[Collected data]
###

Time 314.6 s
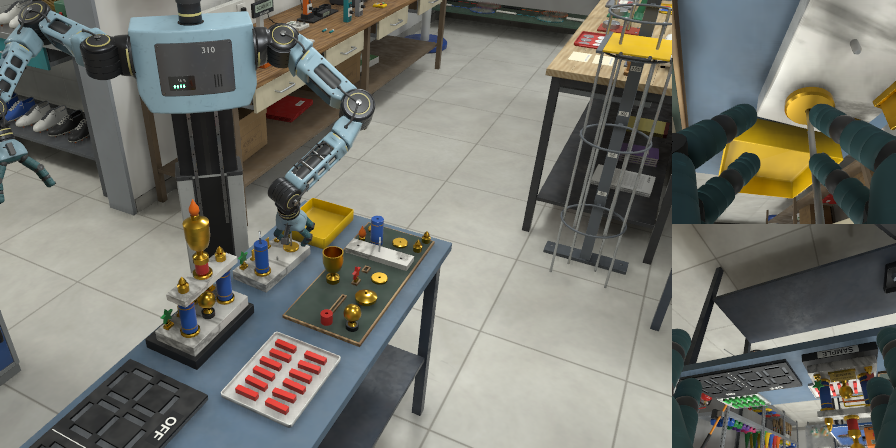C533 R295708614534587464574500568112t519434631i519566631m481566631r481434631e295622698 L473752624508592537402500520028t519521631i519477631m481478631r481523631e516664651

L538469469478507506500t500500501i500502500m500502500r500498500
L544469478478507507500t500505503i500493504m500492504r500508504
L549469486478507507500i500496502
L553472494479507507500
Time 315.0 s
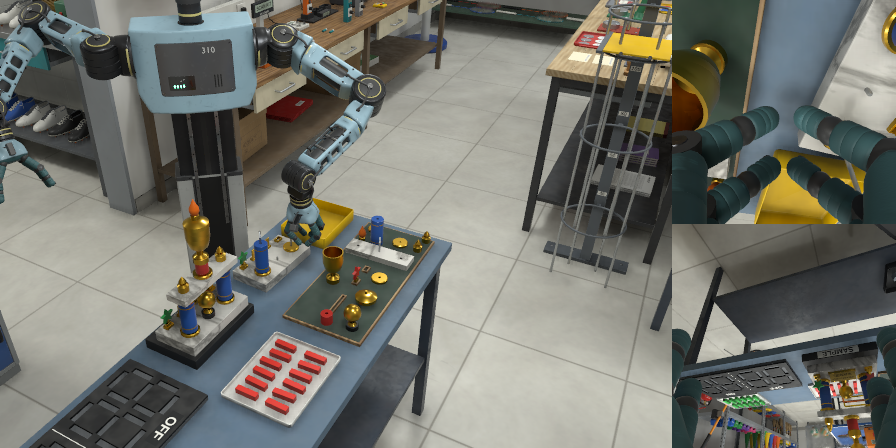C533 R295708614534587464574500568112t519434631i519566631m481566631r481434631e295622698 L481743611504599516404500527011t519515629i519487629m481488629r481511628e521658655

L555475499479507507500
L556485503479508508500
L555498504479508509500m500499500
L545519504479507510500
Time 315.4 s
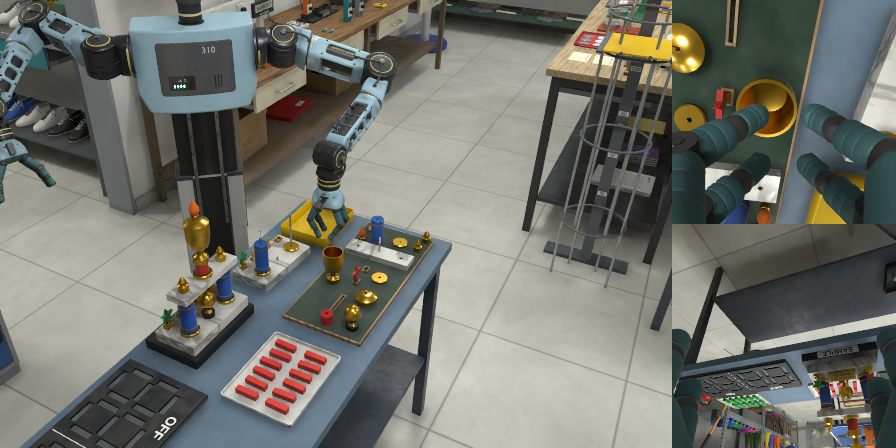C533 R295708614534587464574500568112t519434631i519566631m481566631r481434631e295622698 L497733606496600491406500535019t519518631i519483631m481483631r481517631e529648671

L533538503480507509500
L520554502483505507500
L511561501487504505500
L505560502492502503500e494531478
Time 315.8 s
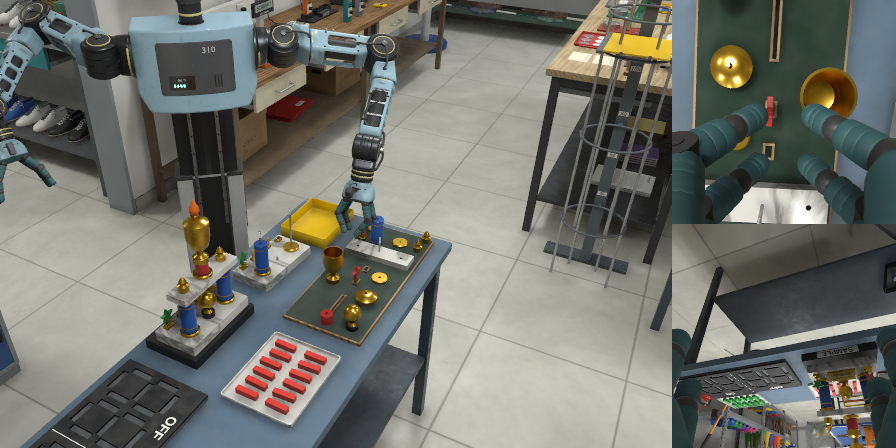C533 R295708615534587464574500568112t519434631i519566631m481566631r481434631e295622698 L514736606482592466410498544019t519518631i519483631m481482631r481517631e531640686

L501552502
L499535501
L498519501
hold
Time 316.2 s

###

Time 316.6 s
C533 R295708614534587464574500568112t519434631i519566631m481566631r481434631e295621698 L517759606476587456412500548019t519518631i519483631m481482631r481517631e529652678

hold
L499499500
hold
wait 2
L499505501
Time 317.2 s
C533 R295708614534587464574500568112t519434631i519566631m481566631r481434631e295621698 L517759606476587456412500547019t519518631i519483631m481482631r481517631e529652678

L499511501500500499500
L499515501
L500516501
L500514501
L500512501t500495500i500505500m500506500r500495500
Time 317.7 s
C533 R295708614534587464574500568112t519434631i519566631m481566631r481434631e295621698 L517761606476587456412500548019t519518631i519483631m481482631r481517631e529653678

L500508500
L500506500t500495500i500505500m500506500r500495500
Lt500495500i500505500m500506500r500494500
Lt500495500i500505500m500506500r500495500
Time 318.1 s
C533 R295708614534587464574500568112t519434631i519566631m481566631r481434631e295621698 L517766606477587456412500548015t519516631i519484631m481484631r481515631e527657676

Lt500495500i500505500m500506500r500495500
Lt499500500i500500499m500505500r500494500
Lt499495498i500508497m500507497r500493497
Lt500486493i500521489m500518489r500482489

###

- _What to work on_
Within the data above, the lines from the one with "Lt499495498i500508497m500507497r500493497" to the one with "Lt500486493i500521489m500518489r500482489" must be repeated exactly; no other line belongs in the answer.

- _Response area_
Lt499495498i500508497m500507497r500493497
Lt500486493i500521489m500518489r500482489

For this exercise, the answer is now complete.